9. Customer portal and hosted surfaces

• [ ] Stripe Billing Portal / Checkout expectations match what you expose to end users. See Portal configuration checklist and Branding for customer-facing polish.
• [ ] Braintree expectations stay provider-honest: checkout and billing portal URLs are mounted local URLs, there is no upstream hosted fallback, and checkout completion is persisted locally after the mounted flow succeeds. See First Hour and Braintree local portal.
• [ ] Braintree admin/operator expectations stay provider-honest: immediate cancel is first-party, plan swap is first-party only when :plan_resolver is configured, and scheduled-end cancellation plus pause/resume remain host-owned or unsupported. See Lifecycle semantics.

10. Admin access

• [ ] Accrue.Auth (or Sigra adapter) enforces who may open accrue_admin routes in production. See Auth adapters.

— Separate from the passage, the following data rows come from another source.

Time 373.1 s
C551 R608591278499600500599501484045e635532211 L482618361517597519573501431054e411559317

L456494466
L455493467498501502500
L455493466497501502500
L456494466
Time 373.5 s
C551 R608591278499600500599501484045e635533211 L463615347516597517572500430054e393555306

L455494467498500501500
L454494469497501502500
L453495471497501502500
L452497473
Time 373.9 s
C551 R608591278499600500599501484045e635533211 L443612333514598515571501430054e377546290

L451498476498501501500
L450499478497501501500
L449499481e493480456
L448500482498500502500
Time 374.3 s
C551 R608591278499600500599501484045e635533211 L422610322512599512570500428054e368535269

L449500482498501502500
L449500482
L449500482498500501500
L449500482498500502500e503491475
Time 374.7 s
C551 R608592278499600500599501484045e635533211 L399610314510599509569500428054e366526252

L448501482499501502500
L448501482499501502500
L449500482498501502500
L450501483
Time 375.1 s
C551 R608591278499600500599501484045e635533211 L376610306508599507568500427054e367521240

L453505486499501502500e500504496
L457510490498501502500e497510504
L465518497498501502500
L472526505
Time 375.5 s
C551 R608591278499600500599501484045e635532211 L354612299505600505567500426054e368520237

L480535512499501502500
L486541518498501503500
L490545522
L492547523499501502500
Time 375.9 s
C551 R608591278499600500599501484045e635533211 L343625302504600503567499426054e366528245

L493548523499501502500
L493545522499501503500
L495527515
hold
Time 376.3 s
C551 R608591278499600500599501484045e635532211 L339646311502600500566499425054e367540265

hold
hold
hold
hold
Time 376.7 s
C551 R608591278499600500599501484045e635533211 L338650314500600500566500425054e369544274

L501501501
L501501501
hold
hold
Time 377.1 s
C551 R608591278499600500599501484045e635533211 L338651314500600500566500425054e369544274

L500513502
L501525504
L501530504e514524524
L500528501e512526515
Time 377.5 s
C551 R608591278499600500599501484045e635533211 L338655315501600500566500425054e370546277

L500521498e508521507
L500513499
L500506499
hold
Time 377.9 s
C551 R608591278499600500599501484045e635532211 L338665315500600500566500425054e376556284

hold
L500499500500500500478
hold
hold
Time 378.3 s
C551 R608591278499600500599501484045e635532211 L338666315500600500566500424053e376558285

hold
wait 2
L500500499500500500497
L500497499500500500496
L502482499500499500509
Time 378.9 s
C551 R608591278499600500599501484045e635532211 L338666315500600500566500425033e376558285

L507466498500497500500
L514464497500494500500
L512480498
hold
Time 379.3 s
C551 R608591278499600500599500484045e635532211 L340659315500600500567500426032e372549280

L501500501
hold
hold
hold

Proof vocabulary (local / CI)

For the canonical Fake-backed walkthrough and VERIFY-01 vocabulary, keep using examples/accrue_host/README.md alongside First Hour.

See also

• Maturity and maintenance — maintainer-facing diminishing returns and FRG-01 intake context (monorepo .planning/ pointers).

Explicit non-goals (until a milestone says otherwise)

Second processor (PROC-08), app-owned finance exports (FIN-03), and Stripe Dashboard–only workflows that Accrue does not own — see the package README Stability / deprecation posture and repository RELEASING.md for maintainer boundaries (clone-only planning detail lives under .planning/PROJECT.md in the GitHub repo).